Gene Ontology Query for the GABA-related Genes and Linkage-Disequilibrium-based SNP Pruning

We queried GABA-related genes from AmiGO2, a set of web-based tools for browsing the Gene Ontology database41. We retrieved 101 entities in 43 unique genes from Gene and Gene Product searching for the taxon of Homo sapiens. Correspondingly, 61,114 SNPs (including variants within 3 kb of 3’/5’ UTRs) located in the 43 genes were identified for the imputed fMRI sample. Among these SNPs, the post-imputation QC metrics included individuals and SNPs with genotype call rates <98%, Hardy-Weinberg equilibrium p-values <10−5, imputation accuracy <0.9, and minor allele frequency (MAF) <1%. The QC resulted in 57,938 SNPs, of which 0.05% was covered in the exome array. To reduce inflated PRSs due to variants in linkage disequilibrium, a linkage-disequilibrium-based SNP pruning procedure in PLINK was implemented to access independent SNPs of association42. PLINK is a commonly used and open-source software toolset designed to perform basic and large-scale genetic analyses. Using a sliding window of 50 SNPs and a five-SNP shift at each step, the procedure removed variants in the current window with a variant inflation factor exceeding 2. Finally, 3309 SNPs passed the pruning for further analysis.
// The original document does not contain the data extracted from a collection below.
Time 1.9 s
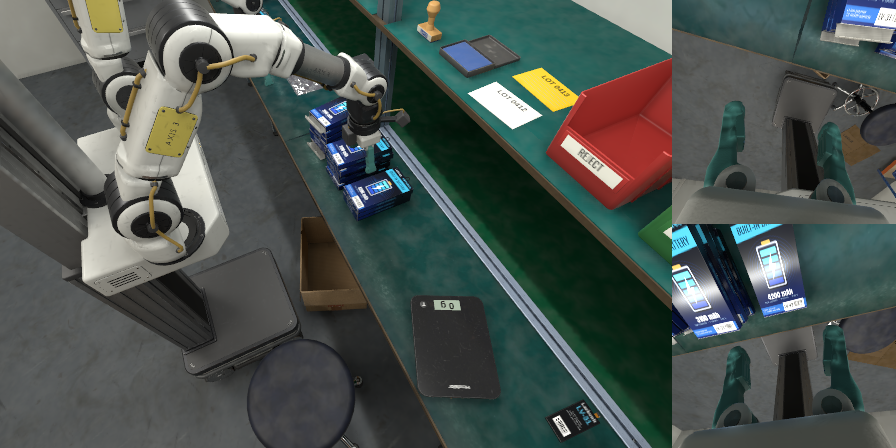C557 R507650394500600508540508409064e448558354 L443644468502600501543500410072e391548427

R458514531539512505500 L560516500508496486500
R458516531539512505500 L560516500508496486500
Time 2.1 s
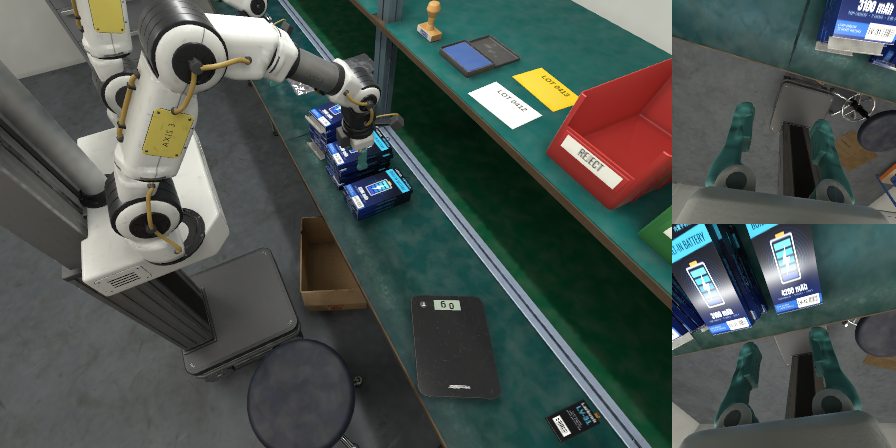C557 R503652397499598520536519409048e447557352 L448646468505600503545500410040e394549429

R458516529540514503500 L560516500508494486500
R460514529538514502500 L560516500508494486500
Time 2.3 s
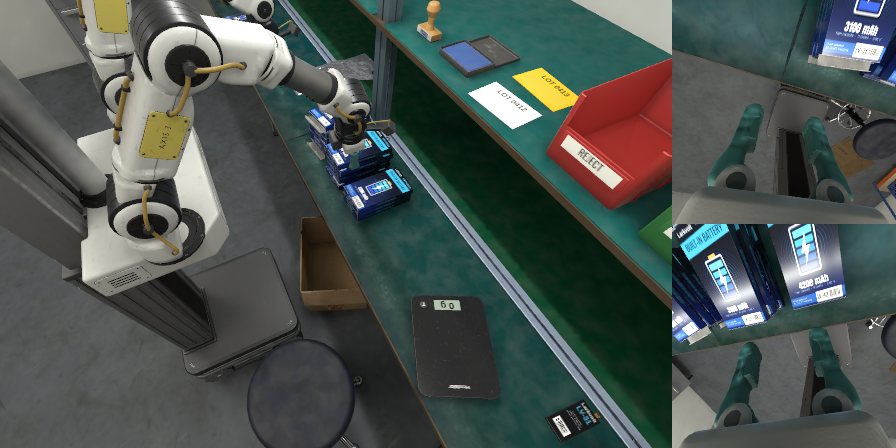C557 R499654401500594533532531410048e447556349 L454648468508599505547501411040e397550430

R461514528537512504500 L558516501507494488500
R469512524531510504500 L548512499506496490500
Association Analysis for CUD in the Reference Cohort

An association test was conducted in a logistic regression to model the DSM-IV diagnosis of cocaine dependence on each SNP variant (i.e., 3309 SNPs from the pruned set) and included covariates of age, sex, substance dependence on alcohol, nicotine, cannabis, and opioids, and five principal components for adjustment of population stratification43 using PLINK42.
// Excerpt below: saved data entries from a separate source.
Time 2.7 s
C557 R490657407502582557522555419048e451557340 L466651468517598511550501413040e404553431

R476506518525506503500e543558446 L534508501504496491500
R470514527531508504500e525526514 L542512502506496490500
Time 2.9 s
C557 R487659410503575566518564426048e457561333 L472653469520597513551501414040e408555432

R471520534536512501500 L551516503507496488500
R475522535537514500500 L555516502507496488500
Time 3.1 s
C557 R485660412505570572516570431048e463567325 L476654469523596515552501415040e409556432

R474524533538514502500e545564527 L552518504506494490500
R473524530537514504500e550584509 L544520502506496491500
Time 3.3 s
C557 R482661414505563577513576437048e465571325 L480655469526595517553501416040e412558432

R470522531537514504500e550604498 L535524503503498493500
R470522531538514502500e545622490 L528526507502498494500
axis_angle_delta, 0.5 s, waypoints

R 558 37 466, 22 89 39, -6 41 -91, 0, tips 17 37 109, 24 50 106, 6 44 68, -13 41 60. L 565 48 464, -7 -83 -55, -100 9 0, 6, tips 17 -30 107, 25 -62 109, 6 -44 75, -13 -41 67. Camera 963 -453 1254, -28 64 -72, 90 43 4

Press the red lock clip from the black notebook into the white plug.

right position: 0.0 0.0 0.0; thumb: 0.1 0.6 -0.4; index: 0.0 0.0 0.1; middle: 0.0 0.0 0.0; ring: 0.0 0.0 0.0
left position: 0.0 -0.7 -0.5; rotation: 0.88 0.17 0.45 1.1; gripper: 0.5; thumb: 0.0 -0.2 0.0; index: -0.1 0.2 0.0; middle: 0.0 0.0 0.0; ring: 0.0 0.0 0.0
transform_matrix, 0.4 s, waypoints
GABAergic Polygenic Risk Scores

We computed five PRSs for each individual using SNPs selected according to five nominal p-value thresholds of 0.5, 0.1, 0.05, 0.01, and 0.005 from the association result in the large cohort of individuals with SUDs. Effect directions of SNPs was aligned to indicate risk for CUD. Each PRS was generated by summing all relative risks weighted by the genotype of each SNP for each fMRI participant. We used PLINK to generate risk scores, which were multiplied by 100 to acquire the PRSs.

fMRI Image Acquisition and Analysis

During fMRI, participants completed the Stroop color-word interference test as described previously44. Images were acquired using a 3T Siemens Trio magnetic resonance imaging (MRI) system (Siemens AG, Erlangen, Germany). Details of the task, image acquisition, and image preprocessing are described in supplemental materials. A subject-level general linear model was used to estimate brain responses associated with congruent (e.g., the word ‘red’ in red font) and incongruent (e.g., the word ‘red’ in blue font) stimuli using robust regression. Neural correlates of the Stroop effect were assessed as differences in neural responses between incongruent versus congruent trials (evaluated using linear t-contrasts) using NeuroElf45.

Correlations Between Polygenic Risk Score and Brain Activity

Neural correlates (assessed via BOLD signal changes) of responses to incongruent versus congruent stimuli were correlated with PRSs in CUD and HC groups separately. Age was included as a covariate. As CUD individuals self-reported lower education levels than HCs, effects were investigated post hoc, as were effects of sex in a stratification analysis. For correlation analyses between CUD-GABA-PRSs and fMRI Stroop effects, we corrected for multiple comparisons at a family-wise-error (FWE) rate of 5% (pFWE<.05). Smoothness was estimated from the data, and Monte-Carlo simulation in NeuroElf was used to obtain a combined voxel-wise threshold (of p<0.01) and cluster threshold (k=65).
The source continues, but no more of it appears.